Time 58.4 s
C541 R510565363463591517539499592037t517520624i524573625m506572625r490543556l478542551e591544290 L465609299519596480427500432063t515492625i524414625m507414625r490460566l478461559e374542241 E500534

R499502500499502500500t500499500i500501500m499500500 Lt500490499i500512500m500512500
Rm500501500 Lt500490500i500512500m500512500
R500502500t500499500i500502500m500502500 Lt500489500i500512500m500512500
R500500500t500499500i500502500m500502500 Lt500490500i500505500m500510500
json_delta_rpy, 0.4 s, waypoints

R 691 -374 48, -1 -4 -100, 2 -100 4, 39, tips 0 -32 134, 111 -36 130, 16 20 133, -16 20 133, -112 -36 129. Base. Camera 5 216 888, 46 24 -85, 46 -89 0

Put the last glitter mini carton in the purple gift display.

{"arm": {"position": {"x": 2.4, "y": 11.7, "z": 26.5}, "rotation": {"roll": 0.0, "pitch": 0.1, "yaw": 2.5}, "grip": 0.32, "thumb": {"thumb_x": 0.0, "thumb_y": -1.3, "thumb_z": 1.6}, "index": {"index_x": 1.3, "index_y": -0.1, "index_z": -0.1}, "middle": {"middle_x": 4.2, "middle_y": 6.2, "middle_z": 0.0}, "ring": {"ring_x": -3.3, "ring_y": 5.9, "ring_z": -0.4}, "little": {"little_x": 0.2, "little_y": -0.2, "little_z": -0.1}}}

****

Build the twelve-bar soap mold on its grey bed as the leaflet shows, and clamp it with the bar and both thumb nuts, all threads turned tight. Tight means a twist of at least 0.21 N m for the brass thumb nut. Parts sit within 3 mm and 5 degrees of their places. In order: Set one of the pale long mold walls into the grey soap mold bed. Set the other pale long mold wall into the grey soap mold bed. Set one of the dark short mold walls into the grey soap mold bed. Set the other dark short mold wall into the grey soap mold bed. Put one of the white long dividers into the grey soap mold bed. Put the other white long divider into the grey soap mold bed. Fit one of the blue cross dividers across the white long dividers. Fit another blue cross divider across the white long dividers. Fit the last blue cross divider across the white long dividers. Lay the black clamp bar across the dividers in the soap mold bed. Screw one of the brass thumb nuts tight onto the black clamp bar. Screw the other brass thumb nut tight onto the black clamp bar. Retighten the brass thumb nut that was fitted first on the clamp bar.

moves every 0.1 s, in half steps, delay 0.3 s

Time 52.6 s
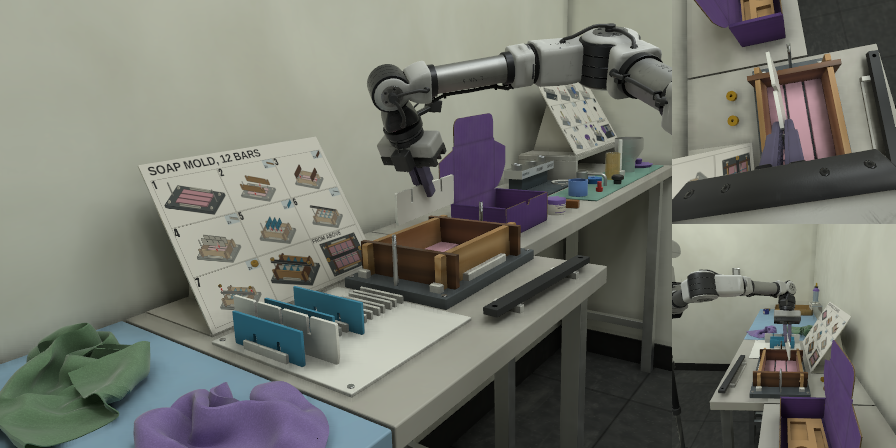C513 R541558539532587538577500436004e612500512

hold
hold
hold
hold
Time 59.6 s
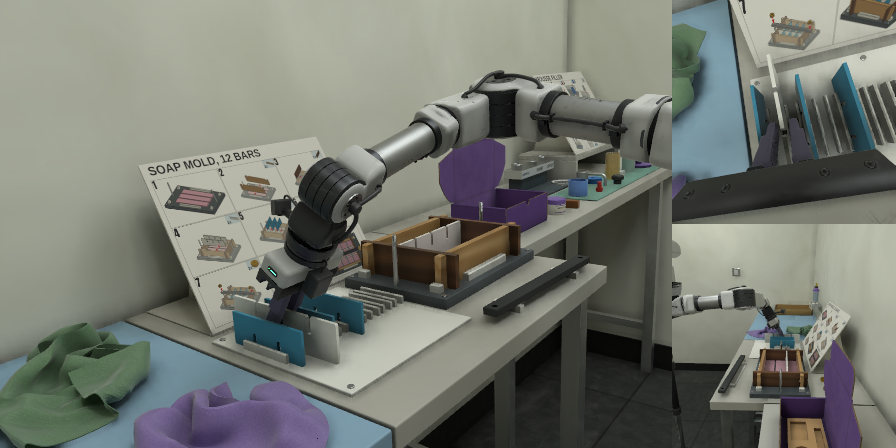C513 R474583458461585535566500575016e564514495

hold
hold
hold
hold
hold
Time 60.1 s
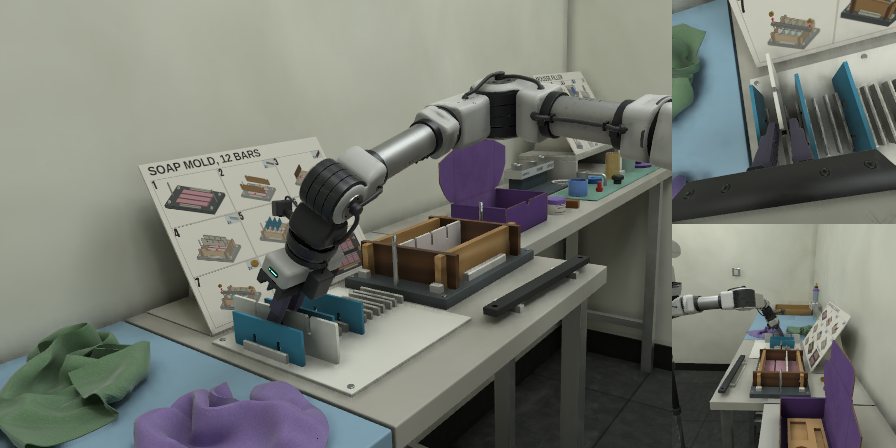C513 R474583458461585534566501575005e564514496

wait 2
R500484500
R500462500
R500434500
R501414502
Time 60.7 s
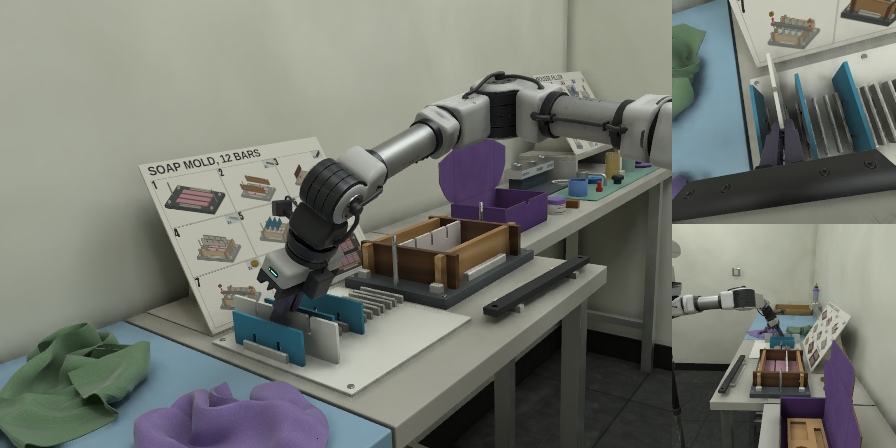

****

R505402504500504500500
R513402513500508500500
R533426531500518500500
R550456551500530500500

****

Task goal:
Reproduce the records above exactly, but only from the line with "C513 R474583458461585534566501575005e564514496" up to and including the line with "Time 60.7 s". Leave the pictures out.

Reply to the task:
C513 R474583458461585534566501575005e564514496

wait 2
R500484500
R500462500
R500434500
R501414502
Time 60.7 s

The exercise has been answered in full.